Figure 2. Exogenous PPARγ or H₂O₂ rescues adipocyte differentiation in the presence of mitochondrial targeted antioxidants.

(A) Human MSCs were infected with AdPPARγ2 or AdNull at day 1 and treated with TPP (500nM) or MitoCP (500nM) +/− 5 μM troglitazone (Tro) starting at day 2. Subsequently, at day 21 of differentiation cells were stained with Oil Red O and optical density (OD) values were assessed. N=3 ± SEM.

(B) Gene expression of PPARγ2 and its target genes at day 7 of differentiation in human MSCs infected with AdPPARγ2 or AdNull at day 1 and treated with TPP (500nM) or MitoCP (500nM) +/− 5 μM troglitazone (Tro.) starting at day 2. N=3 ± SEM.

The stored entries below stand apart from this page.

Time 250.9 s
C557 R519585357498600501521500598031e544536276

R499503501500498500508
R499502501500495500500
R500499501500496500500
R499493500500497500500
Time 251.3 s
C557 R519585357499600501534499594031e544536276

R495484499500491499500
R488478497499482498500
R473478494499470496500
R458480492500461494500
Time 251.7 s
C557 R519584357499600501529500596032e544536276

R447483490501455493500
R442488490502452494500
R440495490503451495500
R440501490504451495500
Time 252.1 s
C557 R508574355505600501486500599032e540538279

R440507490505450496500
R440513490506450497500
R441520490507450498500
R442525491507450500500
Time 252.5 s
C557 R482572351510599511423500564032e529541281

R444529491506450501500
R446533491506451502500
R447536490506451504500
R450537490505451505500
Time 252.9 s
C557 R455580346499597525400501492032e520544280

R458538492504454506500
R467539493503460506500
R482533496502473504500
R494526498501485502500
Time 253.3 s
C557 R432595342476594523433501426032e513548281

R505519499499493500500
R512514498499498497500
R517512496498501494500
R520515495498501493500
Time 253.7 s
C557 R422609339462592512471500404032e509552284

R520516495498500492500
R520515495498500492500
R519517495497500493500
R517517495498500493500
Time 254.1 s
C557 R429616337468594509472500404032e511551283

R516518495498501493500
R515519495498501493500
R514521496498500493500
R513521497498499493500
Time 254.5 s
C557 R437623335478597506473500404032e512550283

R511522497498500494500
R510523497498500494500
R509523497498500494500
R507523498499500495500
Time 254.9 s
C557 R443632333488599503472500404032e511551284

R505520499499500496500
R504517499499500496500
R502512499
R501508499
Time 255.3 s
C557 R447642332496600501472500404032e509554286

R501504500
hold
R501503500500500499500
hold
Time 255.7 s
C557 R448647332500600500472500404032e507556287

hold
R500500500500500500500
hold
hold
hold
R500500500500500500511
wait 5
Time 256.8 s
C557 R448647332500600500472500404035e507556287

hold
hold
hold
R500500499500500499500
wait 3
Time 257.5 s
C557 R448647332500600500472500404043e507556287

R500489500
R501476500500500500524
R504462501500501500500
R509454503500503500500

(C) Western blot analysis of PPARγ protein at Day 5 of adipocyte differentiation. Human MSCs were infected with AdNull or AdPPARγ2 at day 1 and administered 500 nM of MitoCP or TPP control starting at day 2.

(D) Intracellular H₂O₂ levels of human MSCs treated with galactose (0.5mM) with or without galactose oxidase (GAO, 0.015U/ml) in the presence of 500 nM of TPP or MitoCP starting at Day 2. N=3 ± SEM.

(E) Human MSCs were treated with galactose (0.5mM) with or without GAO (0.015U/ml) plus 500 nM of TPP or MitoCP starting at day 2. Subsequently, at day 21 of differentiation cells were stained with Oil Red O and optical density (OD) values were assessed. N=3 ± SEM.

(F) Human MSCs were treated with galactose (0.5mM) with or without GAO (.015U/ml) plus 500 nM TPP or MitoCP starting at day 2. Gene expression was analyzed at day 7 of differentiation. N=3 ± SEM.